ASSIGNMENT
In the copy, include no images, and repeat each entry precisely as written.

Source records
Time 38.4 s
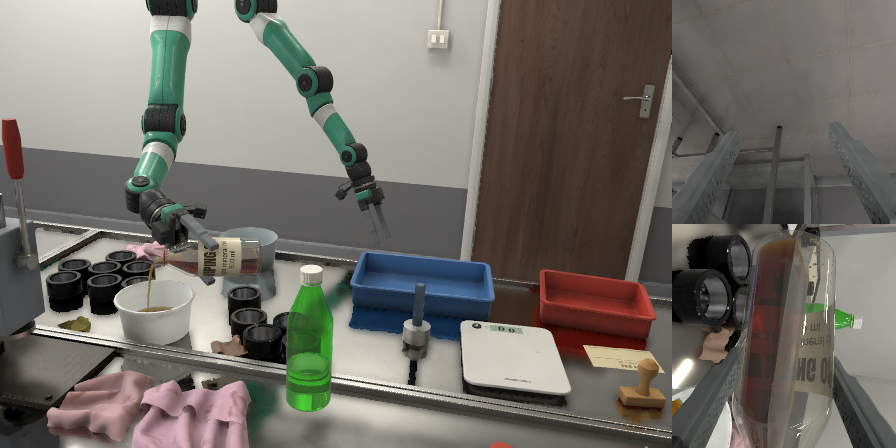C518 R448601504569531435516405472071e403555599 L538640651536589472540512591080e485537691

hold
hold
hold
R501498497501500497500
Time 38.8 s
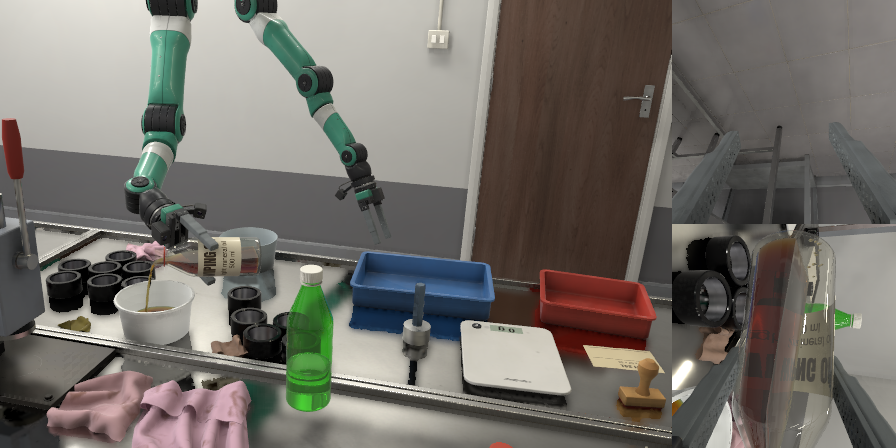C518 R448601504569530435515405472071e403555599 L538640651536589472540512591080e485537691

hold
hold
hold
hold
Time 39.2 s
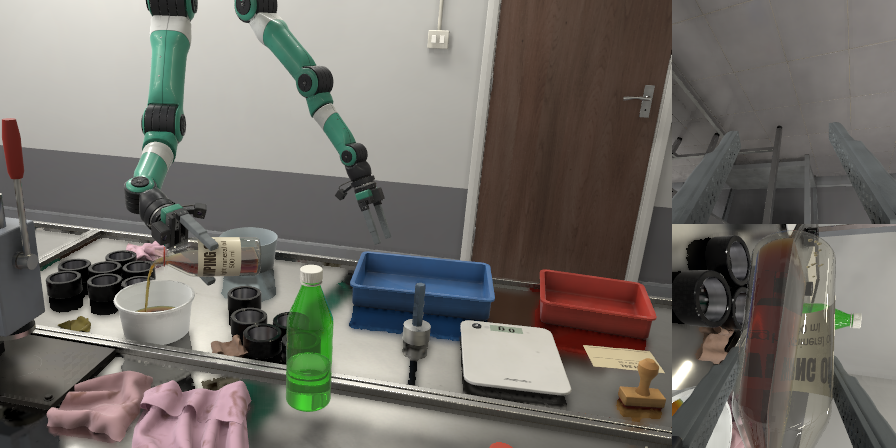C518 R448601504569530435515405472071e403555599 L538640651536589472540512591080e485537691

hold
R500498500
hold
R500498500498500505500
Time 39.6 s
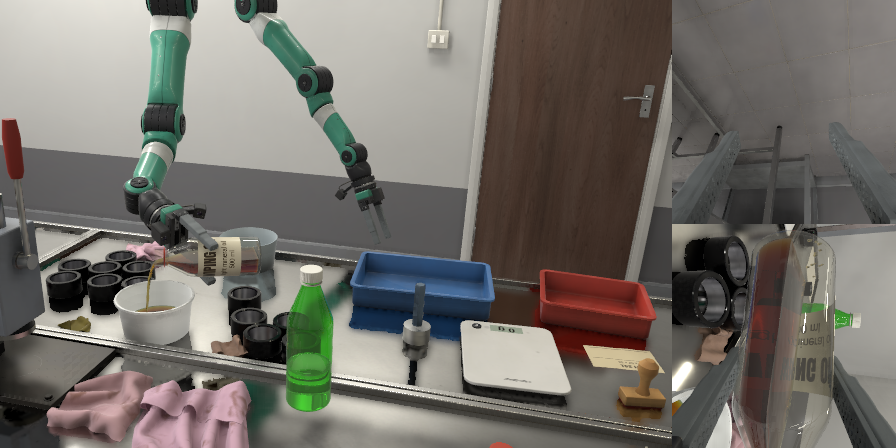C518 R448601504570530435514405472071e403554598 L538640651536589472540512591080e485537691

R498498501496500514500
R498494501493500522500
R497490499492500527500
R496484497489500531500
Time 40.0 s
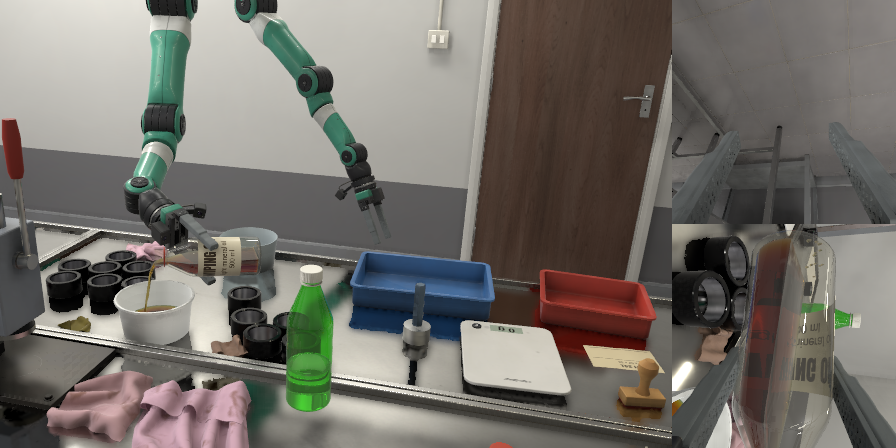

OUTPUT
Time 38.4 s
C518 R448601504569531435516405472071e403555599 L538640651536589472540512591080e485537691

hold
hold
hold
R501498497501500497500
Time 38.8 s
C518 R448601504569530435515405472071e403555599 L538640651536589472540512591080e485537691

hold
hold
hold
hold
Time 39.2 s
C518 R448601504569530435515405472071e403555599 L538640651536589472540512591080e485537691

hold
R500498500
hold
R500498500498500505500
Time 39.6 s
C518 R448601504570530435514405472071e403554598 L538640651536589472540512591080e485537691

R498498501496500514500
R498494501493500522500
R497490499492500527500
R496484497489500531500
Time 40.0 s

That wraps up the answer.